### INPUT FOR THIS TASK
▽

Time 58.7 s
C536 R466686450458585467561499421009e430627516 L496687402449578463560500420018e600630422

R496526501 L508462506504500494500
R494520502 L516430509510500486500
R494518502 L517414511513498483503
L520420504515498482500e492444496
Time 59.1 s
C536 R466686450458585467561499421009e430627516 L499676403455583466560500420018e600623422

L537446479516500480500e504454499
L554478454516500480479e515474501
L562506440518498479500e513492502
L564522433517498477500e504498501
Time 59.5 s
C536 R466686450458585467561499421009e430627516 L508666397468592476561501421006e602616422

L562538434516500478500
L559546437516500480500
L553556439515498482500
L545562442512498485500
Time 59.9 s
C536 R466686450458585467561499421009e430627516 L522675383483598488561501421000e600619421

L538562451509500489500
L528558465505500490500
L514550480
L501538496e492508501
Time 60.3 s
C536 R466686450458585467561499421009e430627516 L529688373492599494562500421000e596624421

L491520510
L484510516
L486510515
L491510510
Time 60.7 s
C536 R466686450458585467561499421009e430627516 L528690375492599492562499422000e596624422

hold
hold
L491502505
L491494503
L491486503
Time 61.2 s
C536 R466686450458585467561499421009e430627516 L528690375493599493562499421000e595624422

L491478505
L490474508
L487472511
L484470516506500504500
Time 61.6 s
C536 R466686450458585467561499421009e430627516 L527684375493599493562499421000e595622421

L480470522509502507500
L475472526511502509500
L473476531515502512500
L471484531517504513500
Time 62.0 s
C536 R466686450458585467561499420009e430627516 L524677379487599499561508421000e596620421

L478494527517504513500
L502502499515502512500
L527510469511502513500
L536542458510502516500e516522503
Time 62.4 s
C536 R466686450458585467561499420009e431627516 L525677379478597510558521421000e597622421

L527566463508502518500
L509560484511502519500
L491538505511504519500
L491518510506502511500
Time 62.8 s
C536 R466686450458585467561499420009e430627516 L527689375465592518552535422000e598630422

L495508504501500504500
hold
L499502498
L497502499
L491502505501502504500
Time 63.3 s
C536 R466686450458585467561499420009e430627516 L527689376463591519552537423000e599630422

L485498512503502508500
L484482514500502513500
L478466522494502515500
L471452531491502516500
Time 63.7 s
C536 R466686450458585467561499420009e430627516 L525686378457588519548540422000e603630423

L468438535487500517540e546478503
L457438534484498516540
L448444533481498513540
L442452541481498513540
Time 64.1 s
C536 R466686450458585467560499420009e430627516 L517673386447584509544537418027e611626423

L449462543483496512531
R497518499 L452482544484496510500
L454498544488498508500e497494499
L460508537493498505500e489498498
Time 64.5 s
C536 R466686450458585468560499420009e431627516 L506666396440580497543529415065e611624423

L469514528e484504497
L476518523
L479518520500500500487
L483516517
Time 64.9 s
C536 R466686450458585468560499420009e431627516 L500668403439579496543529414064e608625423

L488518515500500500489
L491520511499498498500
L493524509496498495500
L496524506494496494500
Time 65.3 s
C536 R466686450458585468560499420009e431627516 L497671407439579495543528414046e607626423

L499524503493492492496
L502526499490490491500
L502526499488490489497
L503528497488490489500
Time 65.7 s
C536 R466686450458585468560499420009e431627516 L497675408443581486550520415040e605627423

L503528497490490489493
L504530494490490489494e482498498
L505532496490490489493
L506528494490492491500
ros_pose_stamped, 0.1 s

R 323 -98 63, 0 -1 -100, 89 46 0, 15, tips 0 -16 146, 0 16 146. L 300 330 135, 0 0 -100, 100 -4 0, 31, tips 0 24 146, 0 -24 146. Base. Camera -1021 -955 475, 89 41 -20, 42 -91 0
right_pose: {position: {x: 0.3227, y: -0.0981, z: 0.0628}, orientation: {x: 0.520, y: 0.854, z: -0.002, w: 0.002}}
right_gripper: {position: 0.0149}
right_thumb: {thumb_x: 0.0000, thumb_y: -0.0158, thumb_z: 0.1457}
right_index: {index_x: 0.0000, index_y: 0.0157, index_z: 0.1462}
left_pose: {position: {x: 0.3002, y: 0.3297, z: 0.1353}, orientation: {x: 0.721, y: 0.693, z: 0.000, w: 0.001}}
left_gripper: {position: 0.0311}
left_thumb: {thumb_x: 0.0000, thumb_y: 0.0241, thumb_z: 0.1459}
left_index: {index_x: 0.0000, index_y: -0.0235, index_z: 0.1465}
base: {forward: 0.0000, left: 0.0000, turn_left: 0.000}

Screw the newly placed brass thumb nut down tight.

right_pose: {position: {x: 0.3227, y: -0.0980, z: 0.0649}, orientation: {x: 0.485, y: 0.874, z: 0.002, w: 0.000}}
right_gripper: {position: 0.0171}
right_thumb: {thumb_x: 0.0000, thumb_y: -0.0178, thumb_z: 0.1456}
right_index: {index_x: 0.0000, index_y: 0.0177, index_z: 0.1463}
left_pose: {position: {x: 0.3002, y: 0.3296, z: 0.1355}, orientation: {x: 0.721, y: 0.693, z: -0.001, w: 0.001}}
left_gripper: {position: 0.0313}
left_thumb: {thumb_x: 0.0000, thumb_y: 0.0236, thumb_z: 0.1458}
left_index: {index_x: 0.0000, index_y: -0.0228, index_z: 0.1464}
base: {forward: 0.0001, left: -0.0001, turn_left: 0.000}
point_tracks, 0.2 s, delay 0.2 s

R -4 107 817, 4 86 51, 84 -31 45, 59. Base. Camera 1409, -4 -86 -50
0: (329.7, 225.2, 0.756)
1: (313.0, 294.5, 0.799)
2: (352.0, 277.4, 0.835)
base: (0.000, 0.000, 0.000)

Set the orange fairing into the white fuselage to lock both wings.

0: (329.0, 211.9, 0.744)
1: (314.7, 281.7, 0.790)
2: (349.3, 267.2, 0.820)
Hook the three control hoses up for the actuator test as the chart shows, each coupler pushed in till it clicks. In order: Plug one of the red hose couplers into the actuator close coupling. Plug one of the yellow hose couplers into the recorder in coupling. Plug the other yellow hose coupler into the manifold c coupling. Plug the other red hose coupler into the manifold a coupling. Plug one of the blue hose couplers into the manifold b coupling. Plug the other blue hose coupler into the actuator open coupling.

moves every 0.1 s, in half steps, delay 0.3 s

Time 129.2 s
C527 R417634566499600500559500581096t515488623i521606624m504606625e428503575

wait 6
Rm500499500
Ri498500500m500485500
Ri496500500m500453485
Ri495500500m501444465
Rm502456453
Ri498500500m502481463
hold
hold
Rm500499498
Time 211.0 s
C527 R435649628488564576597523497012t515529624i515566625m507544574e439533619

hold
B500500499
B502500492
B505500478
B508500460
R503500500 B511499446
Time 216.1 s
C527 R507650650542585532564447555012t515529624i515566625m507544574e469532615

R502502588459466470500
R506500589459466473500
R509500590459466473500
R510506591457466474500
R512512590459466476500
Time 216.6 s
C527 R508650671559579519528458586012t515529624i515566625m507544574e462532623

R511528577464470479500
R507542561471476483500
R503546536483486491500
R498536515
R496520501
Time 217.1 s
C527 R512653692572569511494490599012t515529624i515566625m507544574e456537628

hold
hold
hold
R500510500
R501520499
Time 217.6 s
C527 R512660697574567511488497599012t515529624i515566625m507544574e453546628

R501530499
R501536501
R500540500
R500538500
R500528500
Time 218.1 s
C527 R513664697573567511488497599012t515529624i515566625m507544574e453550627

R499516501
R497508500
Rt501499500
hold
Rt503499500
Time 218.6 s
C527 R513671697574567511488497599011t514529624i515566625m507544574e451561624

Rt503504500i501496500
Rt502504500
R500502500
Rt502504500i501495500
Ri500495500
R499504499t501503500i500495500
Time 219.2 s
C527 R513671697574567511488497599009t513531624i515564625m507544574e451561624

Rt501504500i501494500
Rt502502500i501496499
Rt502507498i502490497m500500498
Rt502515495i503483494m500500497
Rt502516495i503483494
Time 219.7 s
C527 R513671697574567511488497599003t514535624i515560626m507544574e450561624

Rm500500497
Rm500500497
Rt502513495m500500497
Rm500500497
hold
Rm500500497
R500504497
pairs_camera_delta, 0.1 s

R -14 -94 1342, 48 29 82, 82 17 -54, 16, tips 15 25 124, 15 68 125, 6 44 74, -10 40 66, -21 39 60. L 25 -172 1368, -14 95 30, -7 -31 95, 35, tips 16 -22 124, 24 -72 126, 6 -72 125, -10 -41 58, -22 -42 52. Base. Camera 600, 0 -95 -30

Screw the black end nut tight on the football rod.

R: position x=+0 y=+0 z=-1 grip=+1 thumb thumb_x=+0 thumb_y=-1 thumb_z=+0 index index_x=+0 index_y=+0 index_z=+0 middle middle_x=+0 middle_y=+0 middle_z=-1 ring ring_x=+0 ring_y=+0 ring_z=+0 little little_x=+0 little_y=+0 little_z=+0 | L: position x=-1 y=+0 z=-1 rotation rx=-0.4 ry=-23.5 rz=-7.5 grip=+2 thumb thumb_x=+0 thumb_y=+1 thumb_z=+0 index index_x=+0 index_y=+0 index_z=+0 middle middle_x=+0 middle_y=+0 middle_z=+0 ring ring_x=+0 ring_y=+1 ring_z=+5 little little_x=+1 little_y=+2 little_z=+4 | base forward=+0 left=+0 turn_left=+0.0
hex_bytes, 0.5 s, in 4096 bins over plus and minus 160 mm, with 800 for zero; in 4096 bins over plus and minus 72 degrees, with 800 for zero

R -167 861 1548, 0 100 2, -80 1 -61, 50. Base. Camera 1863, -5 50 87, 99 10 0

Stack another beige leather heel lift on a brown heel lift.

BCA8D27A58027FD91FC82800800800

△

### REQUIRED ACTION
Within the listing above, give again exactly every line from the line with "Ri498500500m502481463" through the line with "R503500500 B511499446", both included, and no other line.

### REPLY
Ri498500500m502481463
hold
hold
Rm500499498
Time 211.0 s
C527 R435649628488564576597523497012t515529624i515566625m507544574e439533619

hold
B500500499
B502500492
B505500478
B508500460
R503500500 B511499446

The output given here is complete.